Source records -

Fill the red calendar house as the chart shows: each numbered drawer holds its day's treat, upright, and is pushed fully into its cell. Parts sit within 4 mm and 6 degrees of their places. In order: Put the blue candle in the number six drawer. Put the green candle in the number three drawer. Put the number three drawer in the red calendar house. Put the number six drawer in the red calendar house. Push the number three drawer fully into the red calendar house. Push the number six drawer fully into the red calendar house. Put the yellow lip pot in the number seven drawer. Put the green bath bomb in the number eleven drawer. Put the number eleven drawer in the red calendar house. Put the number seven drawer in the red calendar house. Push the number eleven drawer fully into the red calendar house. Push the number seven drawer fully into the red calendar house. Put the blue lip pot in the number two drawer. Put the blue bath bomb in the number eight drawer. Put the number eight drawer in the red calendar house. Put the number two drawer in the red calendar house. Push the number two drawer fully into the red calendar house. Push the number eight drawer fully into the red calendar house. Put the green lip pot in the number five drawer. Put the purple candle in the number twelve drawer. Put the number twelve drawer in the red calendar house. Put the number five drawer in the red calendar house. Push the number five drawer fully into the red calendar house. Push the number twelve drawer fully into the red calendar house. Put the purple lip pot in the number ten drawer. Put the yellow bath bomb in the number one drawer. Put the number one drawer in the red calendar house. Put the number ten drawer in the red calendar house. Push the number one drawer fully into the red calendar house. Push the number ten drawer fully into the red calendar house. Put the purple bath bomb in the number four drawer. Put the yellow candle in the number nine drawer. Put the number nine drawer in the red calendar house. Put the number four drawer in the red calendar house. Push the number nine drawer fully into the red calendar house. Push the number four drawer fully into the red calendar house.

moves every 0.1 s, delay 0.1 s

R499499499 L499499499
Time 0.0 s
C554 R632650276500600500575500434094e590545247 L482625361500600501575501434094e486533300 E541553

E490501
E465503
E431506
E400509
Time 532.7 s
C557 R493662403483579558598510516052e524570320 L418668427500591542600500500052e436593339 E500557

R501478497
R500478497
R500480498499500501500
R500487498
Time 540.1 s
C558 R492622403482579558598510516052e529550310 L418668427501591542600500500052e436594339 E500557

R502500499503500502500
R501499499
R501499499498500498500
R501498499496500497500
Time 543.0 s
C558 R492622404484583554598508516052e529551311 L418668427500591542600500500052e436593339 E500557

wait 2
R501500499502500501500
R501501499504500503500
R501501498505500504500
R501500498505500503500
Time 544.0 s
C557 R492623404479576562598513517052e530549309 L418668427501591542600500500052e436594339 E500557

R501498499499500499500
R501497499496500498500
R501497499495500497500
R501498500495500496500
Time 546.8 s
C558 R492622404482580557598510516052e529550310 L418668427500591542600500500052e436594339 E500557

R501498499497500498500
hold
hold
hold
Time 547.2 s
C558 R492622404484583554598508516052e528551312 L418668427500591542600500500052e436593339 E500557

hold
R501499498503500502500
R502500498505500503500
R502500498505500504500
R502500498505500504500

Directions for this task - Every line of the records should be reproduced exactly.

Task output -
Fill the red calendar house as the chart shows: each numbered drawer holds its day's treat, upright, and is pushed fully into its cell. Parts sit within 4 mm and 6 degrees of their places. In order: Put the blue candle in the number six drawer. Put the green candle in the number three drawer. Put the number three drawer in the red calendar house. Put the number six drawer in the red calendar house. Push the number three drawer fully into the red calendar house. Push the number six drawer fully into the red calendar house. Put the yellow lip pot in the number seven drawer. Put the green bath bomb in the number eleven drawer. Put the number eleven drawer in the red calendar house. Put the number seven drawer in the red calendar house. Push the number eleven drawer fully into the red calendar house. Push the number seven drawer fully into the red calendar house. Put the blue lip pot in the number two drawer. Put the blue bath bomb in the number eight drawer. Put the number eight drawer in the red calendar house. Put the number two drawer in the red calendar house. Push the number two drawer fully into the red calendar house. Push the number eight drawer fully into the red calendar house. Put the green lip pot in the number five drawer. Put the purple candle in the number twelve drawer. Put the number twelve drawer in the red calendar house. Put the number five drawer in the red calendar house. Push the number five drawer fully into the red calendar house. Push the number twelve drawer fully into the red calendar house. Put the purple lip pot in the number ten drawer. Put the yellow bath bomb in the number one drawer. Put the number one drawer in the red calendar house. Put the number ten drawer in the red calendar house. Push the number one drawer fully into the red calendar house. Push the number ten drawer fully into the red calendar house. Put the purple bath bomb in the number four drawer. Put the yellow candle in the number nine drawer. Put the number nine drawer in the red calendar house. Put the number four drawer in the red calendar house. Push the number nine drawer fully into the red calendar house. Push the number four drawer fully into the red calendar house.

moves every 0.1 s, delay 0.1 s

R499499499 L499499499
Time 0.0 s
C554 R632650276500600500575500434094e590545247 L482625361500600501575501434094e486533300 E541553

E490501
E465503
E431506
E400509
Time 532.7 s
C557 R493662403483579558598510516052e524570320 L418668427500591542600500500052e436593339 E500557

R501478497
R500478497
R500480498499500501500
R500487498
Time 540.1 s
C558 R492622403482579558598510516052e529550310 L418668427501591542600500500052e436594339 E500557

R502500499503500502500
R501499499
R501499499498500498500
R501498499496500497500
Time 543.0 s
C558 R492622404484583554598508516052e529551311 L418668427500591542600500500052e436593339 E500557

wait 2
R501500499502500501500
R501501499504500503500
R501501498505500504500
R501500498505500503500
Time 544.0 s
C557 R492623404479576562598513517052e530549309 L418668427501591542600500500052e436594339 E500557

R501498499499500499500
R501497499496500498500
R501497499495500497500
R501498500495500496500
Time 546.8 s
C558 R492622404482580557598510516052e529550310 L418668427500591542600500500052e436594339 E500557

R501498499497500498500
hold
hold
hold
Time 547.2 s
C558 R492622404484583554598508516052e528551312 L418668427500591542600500500052e436593339 E500557

hold
R501499498503500502500
R502500498505500503500
R502500498505500504500
R502500498505500504500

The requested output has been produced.